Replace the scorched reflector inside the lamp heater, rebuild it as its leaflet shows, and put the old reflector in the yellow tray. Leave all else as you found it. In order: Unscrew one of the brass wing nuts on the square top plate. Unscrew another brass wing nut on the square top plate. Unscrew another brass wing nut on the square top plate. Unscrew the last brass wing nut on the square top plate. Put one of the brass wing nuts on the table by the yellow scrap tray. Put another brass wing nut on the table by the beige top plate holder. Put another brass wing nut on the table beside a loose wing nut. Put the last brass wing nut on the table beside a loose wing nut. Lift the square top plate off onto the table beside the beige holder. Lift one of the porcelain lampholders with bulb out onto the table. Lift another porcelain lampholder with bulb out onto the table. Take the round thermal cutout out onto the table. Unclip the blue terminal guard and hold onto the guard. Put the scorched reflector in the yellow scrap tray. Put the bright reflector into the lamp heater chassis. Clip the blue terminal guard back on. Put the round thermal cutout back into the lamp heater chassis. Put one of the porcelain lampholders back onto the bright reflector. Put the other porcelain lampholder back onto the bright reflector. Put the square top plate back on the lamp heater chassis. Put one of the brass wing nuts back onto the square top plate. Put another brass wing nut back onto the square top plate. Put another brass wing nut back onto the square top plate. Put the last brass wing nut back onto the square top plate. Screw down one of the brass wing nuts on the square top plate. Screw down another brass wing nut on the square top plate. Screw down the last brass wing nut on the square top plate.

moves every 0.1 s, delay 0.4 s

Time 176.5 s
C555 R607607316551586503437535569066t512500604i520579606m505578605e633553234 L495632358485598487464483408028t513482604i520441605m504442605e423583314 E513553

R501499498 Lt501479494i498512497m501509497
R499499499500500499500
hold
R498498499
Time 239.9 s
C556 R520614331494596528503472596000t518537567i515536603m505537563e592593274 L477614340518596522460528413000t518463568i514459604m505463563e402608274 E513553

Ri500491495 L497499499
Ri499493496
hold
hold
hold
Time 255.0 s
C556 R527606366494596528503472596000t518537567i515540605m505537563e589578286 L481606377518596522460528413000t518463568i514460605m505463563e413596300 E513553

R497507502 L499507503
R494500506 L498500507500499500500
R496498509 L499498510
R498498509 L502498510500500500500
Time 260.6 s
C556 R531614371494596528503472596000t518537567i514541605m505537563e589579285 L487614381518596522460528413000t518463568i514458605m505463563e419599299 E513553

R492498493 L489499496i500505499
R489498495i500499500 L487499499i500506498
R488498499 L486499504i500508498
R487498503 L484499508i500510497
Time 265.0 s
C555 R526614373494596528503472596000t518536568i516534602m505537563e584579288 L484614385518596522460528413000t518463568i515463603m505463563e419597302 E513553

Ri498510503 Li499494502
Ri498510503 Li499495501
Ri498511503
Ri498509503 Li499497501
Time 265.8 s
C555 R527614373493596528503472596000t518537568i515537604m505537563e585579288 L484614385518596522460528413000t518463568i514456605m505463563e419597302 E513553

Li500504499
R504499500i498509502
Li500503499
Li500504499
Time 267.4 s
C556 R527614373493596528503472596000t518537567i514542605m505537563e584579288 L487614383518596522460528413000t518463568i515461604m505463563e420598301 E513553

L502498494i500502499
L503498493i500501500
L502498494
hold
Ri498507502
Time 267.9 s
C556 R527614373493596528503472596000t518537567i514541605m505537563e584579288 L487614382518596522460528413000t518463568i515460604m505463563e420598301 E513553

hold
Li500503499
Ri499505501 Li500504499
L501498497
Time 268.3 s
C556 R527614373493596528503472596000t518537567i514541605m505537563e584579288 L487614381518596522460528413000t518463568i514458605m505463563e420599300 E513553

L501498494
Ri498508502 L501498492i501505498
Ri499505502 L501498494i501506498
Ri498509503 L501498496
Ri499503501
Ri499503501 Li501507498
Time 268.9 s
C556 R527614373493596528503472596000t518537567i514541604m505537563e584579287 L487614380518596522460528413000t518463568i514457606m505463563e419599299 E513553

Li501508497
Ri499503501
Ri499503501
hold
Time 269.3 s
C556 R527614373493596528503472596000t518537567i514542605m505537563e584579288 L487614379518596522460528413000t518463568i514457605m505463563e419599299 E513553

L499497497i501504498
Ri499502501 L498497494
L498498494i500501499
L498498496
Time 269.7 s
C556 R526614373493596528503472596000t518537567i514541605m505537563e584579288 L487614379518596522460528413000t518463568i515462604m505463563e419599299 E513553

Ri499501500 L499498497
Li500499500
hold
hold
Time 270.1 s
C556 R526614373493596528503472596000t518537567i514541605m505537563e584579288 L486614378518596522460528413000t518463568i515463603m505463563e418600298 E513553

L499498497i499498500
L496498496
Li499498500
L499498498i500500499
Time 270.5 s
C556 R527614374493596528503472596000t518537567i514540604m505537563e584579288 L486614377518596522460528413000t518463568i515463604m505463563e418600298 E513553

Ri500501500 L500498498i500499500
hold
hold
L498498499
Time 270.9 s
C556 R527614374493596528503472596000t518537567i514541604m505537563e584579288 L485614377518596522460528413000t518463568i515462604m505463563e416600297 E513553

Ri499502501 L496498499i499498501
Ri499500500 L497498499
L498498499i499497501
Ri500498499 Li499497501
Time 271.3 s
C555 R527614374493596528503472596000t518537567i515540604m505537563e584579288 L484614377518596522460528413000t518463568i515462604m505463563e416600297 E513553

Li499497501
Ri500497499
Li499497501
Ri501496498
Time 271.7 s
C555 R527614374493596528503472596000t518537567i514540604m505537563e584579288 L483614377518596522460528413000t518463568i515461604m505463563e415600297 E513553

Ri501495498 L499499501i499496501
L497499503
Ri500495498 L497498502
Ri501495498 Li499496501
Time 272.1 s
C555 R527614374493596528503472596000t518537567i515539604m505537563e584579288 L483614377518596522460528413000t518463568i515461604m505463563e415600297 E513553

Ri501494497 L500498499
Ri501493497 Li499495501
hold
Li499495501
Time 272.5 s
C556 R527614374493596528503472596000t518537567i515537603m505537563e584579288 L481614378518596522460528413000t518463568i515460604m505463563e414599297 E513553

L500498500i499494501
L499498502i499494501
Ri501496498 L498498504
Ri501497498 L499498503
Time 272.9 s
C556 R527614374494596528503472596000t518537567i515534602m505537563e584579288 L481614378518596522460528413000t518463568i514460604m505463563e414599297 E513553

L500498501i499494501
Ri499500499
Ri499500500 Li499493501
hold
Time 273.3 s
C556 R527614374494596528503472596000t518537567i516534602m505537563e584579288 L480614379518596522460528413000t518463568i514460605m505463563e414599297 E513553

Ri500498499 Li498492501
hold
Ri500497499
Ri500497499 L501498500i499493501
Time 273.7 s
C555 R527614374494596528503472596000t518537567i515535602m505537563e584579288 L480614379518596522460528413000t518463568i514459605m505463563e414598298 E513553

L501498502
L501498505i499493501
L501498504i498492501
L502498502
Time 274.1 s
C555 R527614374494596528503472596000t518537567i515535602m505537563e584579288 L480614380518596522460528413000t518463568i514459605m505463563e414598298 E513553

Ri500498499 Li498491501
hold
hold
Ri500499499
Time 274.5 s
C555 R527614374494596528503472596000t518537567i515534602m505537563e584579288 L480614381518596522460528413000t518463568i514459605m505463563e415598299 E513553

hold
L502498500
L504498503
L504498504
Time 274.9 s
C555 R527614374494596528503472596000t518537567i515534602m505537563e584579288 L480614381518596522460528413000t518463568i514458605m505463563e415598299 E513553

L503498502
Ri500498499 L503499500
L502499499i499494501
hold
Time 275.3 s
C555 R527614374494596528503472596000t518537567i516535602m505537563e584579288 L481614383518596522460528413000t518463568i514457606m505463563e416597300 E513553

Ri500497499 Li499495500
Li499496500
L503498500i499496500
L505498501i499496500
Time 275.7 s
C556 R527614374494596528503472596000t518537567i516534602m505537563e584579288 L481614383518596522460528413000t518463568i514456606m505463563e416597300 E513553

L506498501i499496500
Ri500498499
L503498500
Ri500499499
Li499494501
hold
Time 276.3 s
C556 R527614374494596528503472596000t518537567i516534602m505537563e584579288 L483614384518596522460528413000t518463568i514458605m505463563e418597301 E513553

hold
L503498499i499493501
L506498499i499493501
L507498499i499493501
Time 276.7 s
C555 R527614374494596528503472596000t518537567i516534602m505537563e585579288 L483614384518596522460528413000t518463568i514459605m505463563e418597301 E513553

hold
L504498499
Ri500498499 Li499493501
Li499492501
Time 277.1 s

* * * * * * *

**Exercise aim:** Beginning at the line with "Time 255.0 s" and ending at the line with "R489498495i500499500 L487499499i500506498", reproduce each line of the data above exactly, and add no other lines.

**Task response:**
Time 255.0 s
C556 R527606366494596528503472596000t518537567i515540605m505537563e589578286 L481606377518596522460528413000t518463568i514460605m505463563e413596300 E513553

R497507502 L499507503
R494500506 L498500507500499500500
R496498509 L499498510
R498498509 L502498510500500500500
Time 260.6 s
C556 R531614371494596528503472596000t518537567i514541605m505537563e589579285 L487614381518596522460528413000t518463568i514458605m505463563e419599299 E513553

R492498493 L489499496i500505499
R489498495i500499500 L487499499i500506498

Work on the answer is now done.